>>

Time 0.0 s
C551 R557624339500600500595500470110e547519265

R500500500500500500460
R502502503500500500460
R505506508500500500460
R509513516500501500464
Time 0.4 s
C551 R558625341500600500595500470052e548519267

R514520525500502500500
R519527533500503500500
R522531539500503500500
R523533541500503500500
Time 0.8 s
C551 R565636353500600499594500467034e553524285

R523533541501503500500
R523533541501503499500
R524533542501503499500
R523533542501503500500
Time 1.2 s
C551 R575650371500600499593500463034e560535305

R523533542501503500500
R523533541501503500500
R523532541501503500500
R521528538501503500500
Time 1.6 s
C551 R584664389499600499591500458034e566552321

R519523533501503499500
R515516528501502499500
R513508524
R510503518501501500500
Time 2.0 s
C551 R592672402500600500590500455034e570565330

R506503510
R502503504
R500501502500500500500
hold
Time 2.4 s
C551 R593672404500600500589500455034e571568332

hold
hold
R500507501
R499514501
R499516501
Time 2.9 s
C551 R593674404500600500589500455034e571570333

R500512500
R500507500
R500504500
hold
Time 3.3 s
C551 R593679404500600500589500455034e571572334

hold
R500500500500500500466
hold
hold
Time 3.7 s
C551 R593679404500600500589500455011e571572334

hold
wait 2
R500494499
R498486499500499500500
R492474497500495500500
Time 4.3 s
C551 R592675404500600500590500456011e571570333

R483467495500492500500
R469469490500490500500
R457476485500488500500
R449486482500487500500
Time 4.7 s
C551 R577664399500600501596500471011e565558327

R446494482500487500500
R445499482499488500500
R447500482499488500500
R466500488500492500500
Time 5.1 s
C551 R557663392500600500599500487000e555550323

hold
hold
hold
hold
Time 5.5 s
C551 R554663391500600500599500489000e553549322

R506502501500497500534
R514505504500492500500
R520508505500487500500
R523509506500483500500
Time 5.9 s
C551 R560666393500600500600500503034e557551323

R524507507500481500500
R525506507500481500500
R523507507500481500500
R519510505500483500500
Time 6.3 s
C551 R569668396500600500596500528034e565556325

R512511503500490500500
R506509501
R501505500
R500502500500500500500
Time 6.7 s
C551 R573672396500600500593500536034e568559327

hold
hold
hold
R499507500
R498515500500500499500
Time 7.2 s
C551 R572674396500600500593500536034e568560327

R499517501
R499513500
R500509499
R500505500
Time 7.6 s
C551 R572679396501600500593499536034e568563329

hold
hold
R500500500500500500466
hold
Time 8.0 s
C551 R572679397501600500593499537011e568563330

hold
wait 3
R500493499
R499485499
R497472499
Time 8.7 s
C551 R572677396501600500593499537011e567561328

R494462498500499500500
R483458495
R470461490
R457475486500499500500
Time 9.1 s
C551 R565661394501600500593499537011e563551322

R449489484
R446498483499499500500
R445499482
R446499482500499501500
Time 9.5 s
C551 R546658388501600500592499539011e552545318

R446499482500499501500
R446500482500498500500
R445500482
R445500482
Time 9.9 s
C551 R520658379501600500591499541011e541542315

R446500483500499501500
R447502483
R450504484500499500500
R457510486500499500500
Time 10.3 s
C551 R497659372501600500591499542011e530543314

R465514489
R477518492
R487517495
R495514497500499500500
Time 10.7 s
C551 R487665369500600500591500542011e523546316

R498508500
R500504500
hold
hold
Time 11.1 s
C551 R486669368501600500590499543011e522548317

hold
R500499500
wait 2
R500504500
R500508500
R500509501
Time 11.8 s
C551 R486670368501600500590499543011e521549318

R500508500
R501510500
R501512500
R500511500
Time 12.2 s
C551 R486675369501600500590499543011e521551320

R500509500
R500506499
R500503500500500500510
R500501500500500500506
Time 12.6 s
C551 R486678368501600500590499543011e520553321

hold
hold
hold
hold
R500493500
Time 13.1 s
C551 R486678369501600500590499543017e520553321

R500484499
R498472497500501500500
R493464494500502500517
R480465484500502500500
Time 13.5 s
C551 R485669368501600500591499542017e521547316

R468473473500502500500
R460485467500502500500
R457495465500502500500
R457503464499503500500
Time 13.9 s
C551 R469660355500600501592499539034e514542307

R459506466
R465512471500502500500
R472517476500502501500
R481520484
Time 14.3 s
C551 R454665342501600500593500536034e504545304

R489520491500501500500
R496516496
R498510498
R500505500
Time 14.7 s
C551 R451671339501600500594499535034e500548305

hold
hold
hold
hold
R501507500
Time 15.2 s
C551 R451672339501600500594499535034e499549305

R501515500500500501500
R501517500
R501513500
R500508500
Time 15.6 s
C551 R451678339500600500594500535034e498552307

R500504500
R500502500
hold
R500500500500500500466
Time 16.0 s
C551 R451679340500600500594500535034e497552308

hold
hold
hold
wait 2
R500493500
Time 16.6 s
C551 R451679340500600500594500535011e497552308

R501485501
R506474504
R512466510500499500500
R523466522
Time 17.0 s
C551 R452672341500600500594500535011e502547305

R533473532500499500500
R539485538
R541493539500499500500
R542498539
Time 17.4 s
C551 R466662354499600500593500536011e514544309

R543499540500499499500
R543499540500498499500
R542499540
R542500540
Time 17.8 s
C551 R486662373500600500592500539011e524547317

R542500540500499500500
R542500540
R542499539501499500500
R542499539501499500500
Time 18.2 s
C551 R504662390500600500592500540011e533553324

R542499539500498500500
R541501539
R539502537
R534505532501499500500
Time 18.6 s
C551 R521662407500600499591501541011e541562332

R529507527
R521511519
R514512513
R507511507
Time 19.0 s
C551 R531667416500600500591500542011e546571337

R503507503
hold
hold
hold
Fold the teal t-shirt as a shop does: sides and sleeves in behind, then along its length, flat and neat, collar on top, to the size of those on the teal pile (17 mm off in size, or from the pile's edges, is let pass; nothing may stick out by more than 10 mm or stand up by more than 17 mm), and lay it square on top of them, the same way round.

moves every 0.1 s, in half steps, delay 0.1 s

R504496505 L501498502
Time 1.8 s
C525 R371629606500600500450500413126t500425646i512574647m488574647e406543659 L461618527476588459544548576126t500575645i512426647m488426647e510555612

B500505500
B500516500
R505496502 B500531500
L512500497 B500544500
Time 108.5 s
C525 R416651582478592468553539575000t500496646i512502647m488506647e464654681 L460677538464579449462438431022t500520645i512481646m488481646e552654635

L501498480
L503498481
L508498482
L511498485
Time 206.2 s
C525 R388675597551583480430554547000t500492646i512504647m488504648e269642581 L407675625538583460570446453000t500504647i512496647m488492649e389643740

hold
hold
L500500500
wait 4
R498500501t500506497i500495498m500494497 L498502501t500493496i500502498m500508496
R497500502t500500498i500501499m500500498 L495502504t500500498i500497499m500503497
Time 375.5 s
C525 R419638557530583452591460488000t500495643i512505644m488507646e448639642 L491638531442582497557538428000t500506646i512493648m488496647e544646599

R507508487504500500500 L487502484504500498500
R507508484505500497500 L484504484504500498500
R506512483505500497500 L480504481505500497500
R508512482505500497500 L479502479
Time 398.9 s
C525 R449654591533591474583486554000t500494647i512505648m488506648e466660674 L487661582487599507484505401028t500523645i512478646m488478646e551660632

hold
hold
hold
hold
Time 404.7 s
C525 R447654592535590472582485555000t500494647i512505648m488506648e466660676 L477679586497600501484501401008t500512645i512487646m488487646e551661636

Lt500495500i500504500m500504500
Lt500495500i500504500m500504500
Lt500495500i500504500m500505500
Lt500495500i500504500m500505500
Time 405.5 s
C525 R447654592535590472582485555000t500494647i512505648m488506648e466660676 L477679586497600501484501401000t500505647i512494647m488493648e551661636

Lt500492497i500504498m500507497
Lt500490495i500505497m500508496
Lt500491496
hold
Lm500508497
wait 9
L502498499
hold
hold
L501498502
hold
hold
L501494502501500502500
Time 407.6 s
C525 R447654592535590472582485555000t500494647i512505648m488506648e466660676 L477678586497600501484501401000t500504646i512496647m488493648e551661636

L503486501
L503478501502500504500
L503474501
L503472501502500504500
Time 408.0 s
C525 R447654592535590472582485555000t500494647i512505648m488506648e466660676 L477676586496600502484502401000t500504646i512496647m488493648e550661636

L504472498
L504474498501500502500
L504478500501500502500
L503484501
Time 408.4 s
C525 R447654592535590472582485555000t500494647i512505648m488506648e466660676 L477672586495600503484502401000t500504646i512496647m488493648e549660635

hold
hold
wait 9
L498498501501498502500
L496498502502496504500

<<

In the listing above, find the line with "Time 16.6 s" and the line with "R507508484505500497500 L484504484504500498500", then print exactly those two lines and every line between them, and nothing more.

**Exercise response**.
Time 16.6 s
C551 R451679340500600500594500535011e497552308

R501485501
R506474504
R512466510500499500500
R523466522
Time 17.0 s
C551 R452672341500600500594500535011e502547305

R533473532500499500500
R539485538
R541493539500499500500
R542498539
Time 17.4 s
C551 R466662354499600500593500536011e514544309

R543499540500499499500
R543499540500498499500
R542499540
R542500540
Time 17.8 s
C551 R486662373500600500592500539011e524547317

R542500540500499500500
R542500540
R542499539501499500500
R542499539501499500500
Time 18.2 s
C551 R504662390500600500592500540011e533553324

R542499539500498500500
R541501539
R539502537
R534505532501499500500
Time 18.6 s
C551 R521662407500600499591501541011e541562332

R529507527
R521511519
R514512513
R507511507
Time 19.0 s
C551 R531667416500600500591500542011e546571337

R503507503
hold
hold
hold
Fold the teal t-shirt as a shop does: sides and sleeves in behind, then along its length, flat and neat, collar on top, to the size of those on the teal pile (17 mm off in size, or from the pile's edges, is let pass; nothing may stick out by more than 10 mm or stand up by more than 17 mm), and lay it square on top of them, the same way round.

moves every 0.1 s, in half steps, delay 0.1 s

R504496505 L501498502
Time 1.8 s
C525 R371629606500600500450500413126t500425646i512574647m488574647e406543659 L461618527476588459544548576126t500575645i512426647m488426647e510555612

B500505500
B500516500
R505496502 B500531500
L512500497 B500544500
Time 108.5 s
C525 R416651582478592468553539575000t500496646i512502647m488506647e464654681 L460677538464579449462438431022t500520645i512481646m488481646e552654635

L501498480
L503498481
L508498482
L511498485
Time 206.2 s
C525 R388675597551583480430554547000t500492646i512504647m488504648e269642581 L407675625538583460570446453000t500504647i512496647m488492649e389643740

hold
hold
L500500500
wait 4
R498500501t500506497i500495498m500494497 L498502501t500493496i500502498m500508496
R497500502t500500498i500501499m500500498 L495502504t500500498i500497499m500503497
Time 375.5 s
C525 R419638557530583452591460488000t500495643i512505644m488507646e448639642 L491638531442582497557538428000t500506646i512493648m488496647e544646599

R507508487504500500500 L487502484504500498500
R507508484505500497500 L484504484504500498500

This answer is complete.